Skreber often paints the sites of natural disasters and traffic accidents. The reasoning behind this is his fascination with the process through which familiar scenery or forms become transformed and take on a separate existence. Referring to sculptures he created by crashing real cars, Skreber says, "My concern was not at all about accidents but rather to use a massive and completely real transfer of energy as an opening door to a perspective on the flow of physical laws and metaphysical energies, loading and unloading, transforming and retransforming like batteries or spiritual bodies." That perspective is perhaps also connected to the artistic interest in the process of abstracting a concrete object through destruction, and the theme of how our visual recognition can influence changes in emotion.

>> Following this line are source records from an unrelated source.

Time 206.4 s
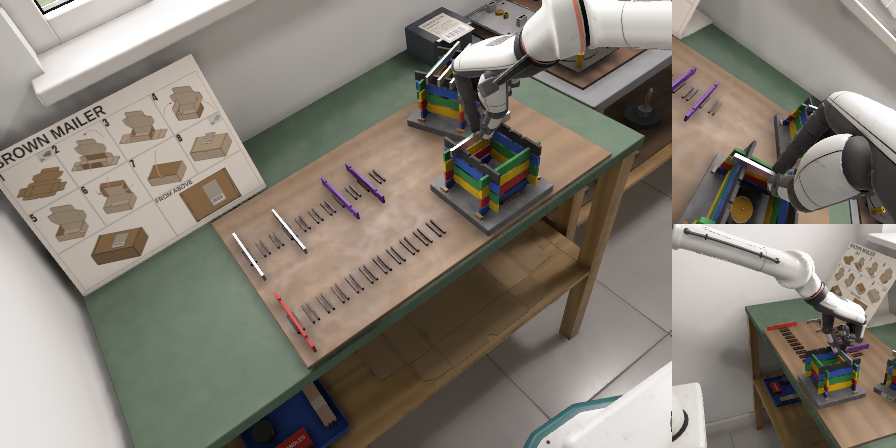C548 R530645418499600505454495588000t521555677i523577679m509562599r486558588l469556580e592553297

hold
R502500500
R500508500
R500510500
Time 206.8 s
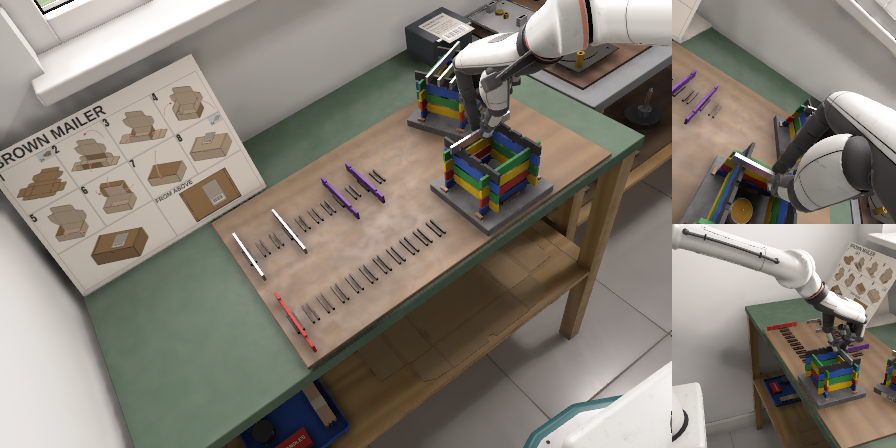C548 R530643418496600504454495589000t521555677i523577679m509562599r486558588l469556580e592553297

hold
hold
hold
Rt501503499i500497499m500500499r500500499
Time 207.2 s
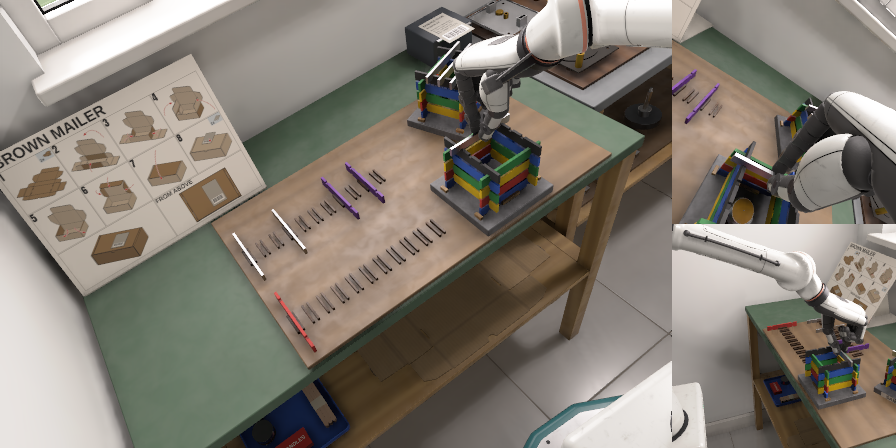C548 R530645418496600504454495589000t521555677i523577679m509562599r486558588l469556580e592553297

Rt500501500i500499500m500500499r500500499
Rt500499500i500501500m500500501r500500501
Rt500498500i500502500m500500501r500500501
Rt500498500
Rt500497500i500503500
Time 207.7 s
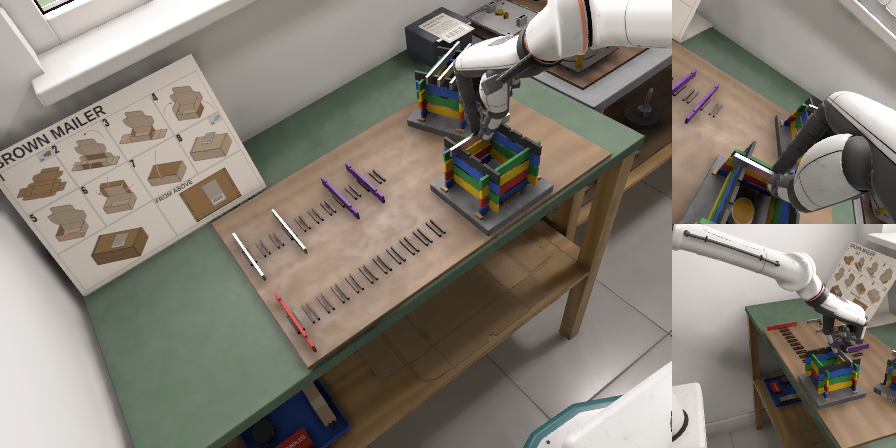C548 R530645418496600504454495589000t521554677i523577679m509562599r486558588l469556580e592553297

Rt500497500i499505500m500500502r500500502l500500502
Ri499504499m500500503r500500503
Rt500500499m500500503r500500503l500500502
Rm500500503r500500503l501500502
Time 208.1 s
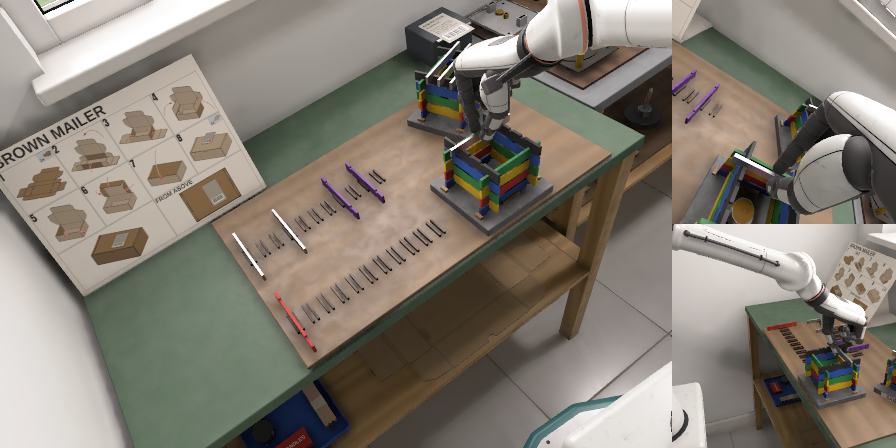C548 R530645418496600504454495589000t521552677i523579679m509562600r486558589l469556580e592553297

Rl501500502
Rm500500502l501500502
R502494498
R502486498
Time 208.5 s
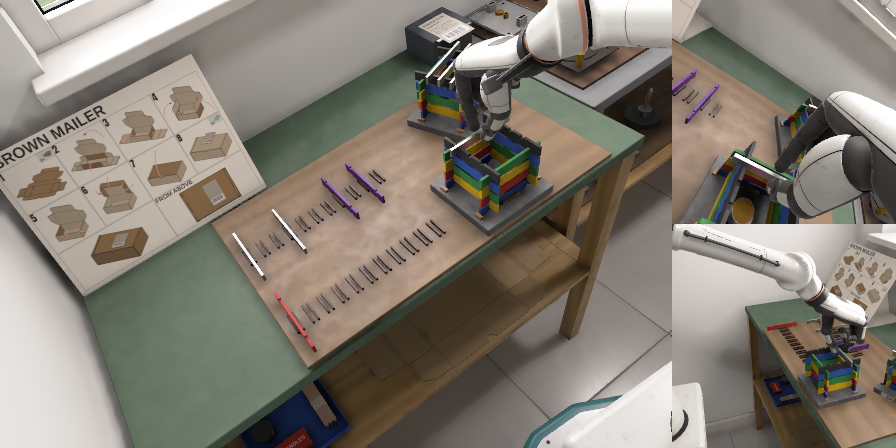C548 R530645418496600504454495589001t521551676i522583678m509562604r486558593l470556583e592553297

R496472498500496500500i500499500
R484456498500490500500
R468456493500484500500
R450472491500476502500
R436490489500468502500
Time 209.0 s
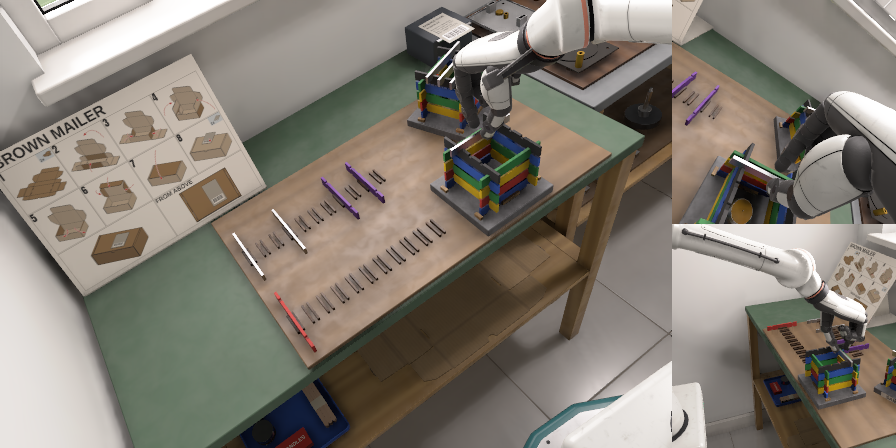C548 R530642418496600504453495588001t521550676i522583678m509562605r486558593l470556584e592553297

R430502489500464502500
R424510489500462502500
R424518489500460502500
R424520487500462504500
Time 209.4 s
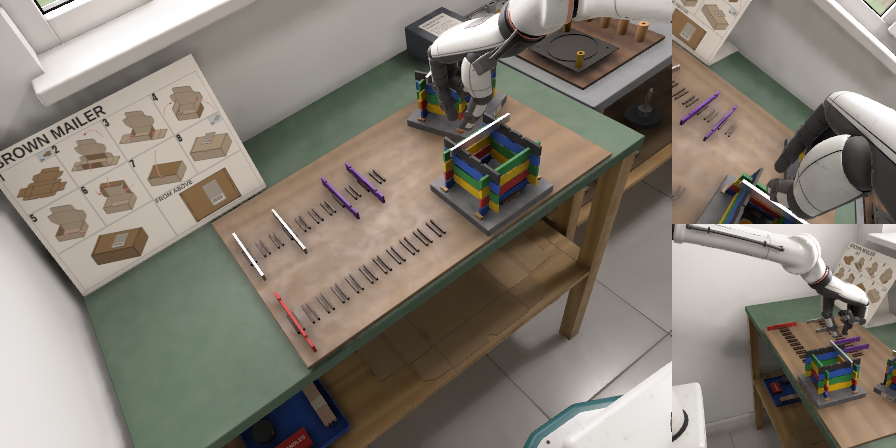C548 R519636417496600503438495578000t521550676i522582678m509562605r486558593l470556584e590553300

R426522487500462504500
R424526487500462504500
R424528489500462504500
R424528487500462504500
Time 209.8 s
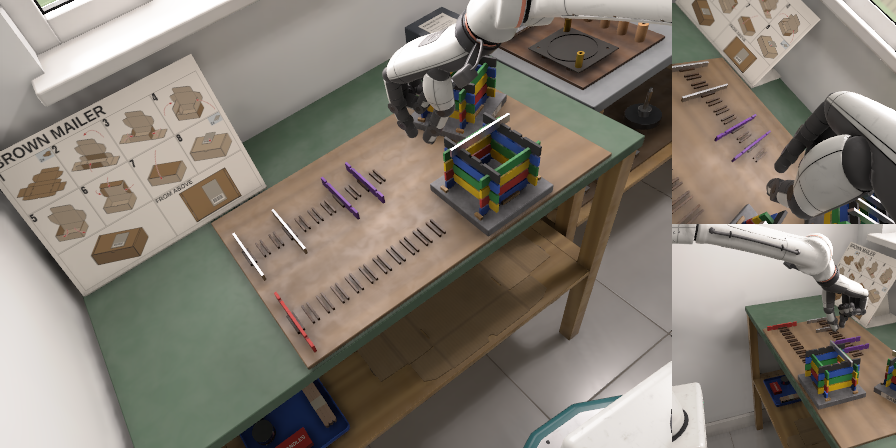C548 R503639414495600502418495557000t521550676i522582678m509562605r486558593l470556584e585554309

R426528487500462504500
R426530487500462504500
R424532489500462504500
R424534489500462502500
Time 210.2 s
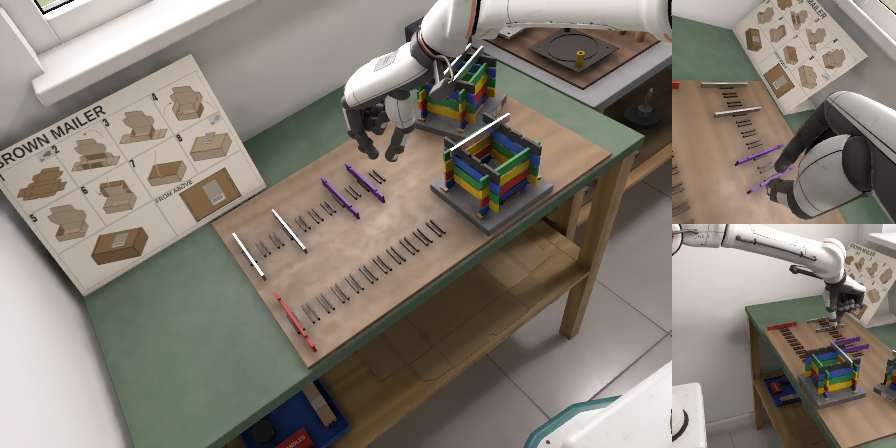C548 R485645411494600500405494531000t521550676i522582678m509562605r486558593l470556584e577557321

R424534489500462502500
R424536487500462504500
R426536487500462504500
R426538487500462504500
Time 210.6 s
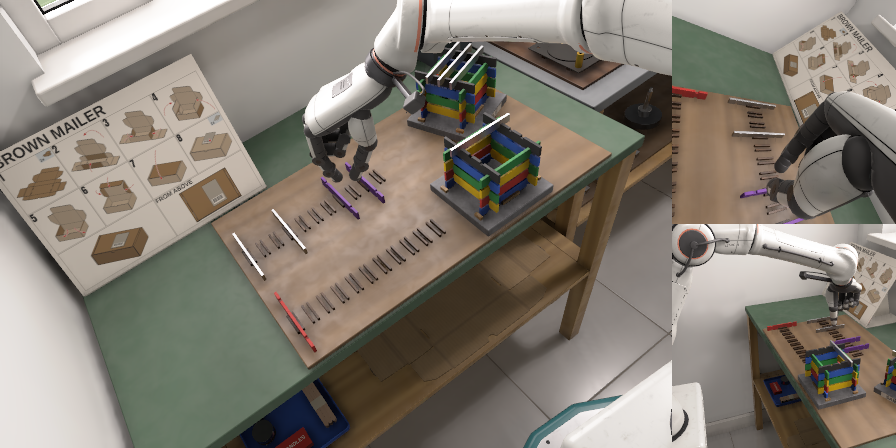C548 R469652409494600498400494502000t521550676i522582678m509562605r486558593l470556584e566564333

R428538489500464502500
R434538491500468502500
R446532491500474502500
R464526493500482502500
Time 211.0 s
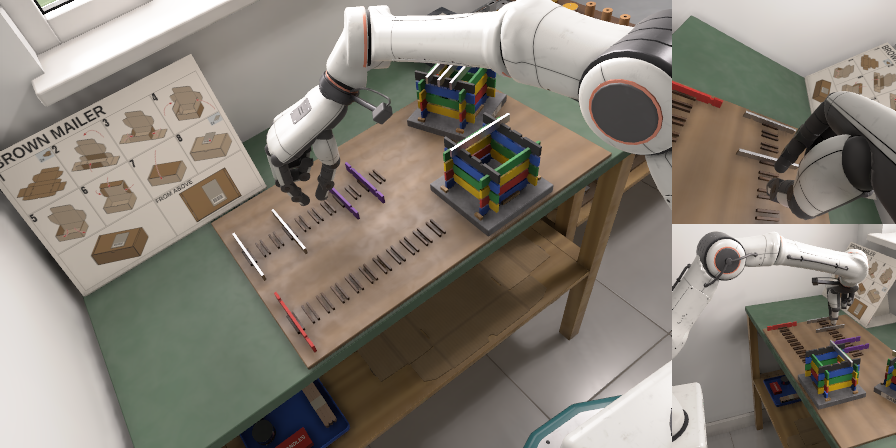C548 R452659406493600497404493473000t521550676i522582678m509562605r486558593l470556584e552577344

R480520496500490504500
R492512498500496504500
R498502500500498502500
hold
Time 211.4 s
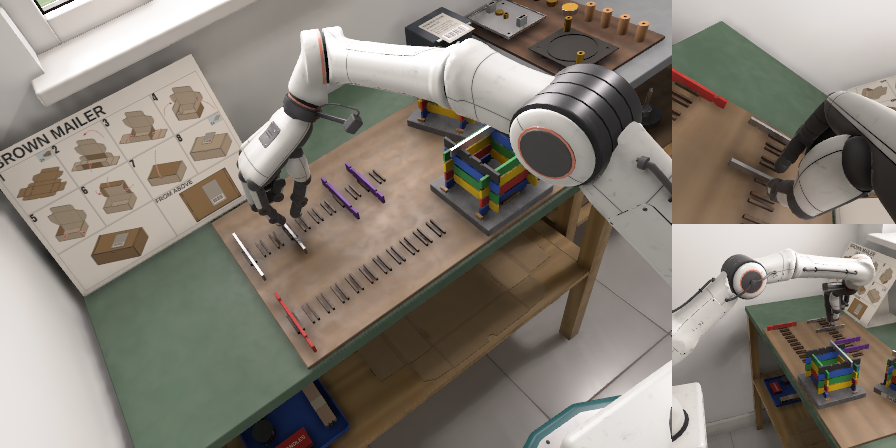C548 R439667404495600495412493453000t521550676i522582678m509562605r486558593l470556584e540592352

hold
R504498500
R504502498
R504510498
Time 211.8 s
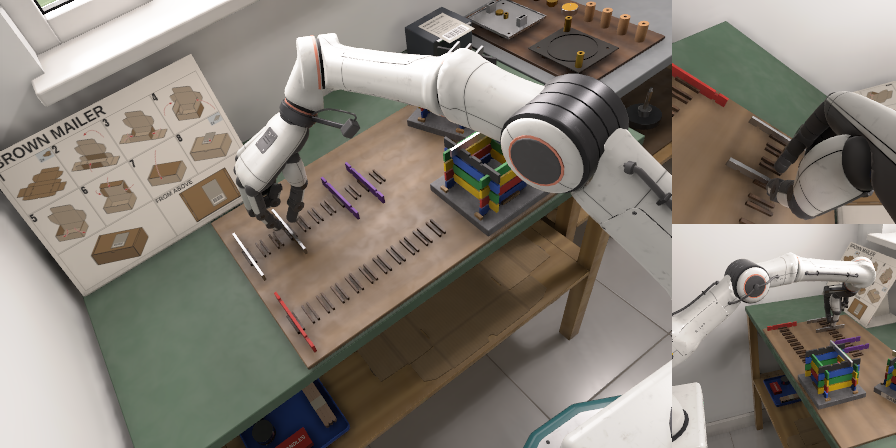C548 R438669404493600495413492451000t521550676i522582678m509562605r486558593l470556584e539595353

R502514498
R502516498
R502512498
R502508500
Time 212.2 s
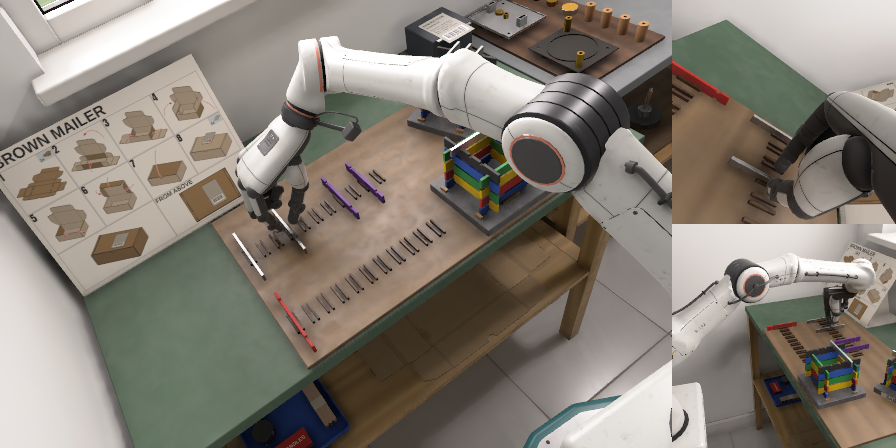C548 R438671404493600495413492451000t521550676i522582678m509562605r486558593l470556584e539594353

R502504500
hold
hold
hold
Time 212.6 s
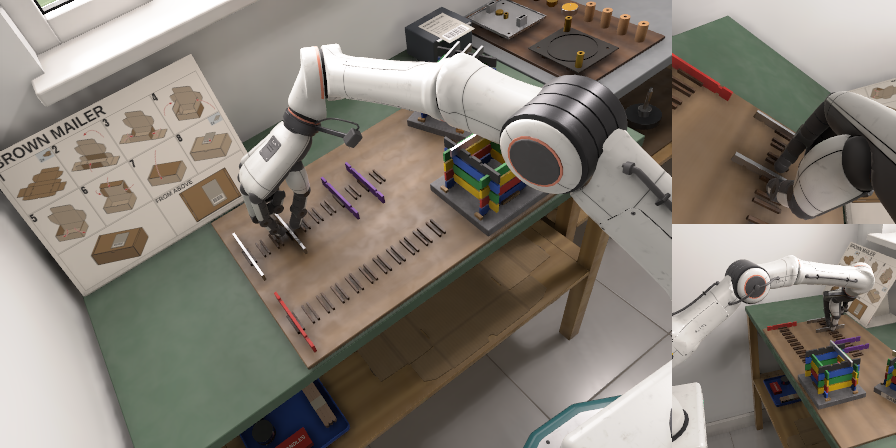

Even that tangible fascination of Skreber's, however, compared to the overwhelming energy unleashed by his paintings, almost seems to be a silly question. Just as Skreber alludes to the scenery of his hometown and speaks of the influence from the gigantic iron and steel industrial complex brimming with energy, so, too, his essential quality as a scientist or even inventor, working to develop the very techniques of his paintings as he continues to experiment through trial and error, is not unrelated to the environment in which the artist was raised. The "pluck" paintings that Skreber exhibits are in fact a new type of painting that he invented, in which he illuminates forms through an optical gradation created by plucking away at foam. Skreber has also developed a method of painting in which he creates forms by layering thickly applied paint in concentric rings broken by gaps; these defiant approaches of his seems to present a coherent response to the essential question posed by art concerning what kind of potential an artist can display in today's society.

Works to be displayed in this exhibition include a video piece taken on-site of the creation of his Car Crash Sculptures with a high-speed camera (depicting the very moment the car crashes), miniature models of the Car Crash Sculptures, one new "pluck" painting portrait of a woman, and a new oil painting of a diver swimming under water.

The artist will be visiting Japan for the first time on the occasion of this exhibition. There will be an opening reception with the artist present on October 13th starting at 18:00.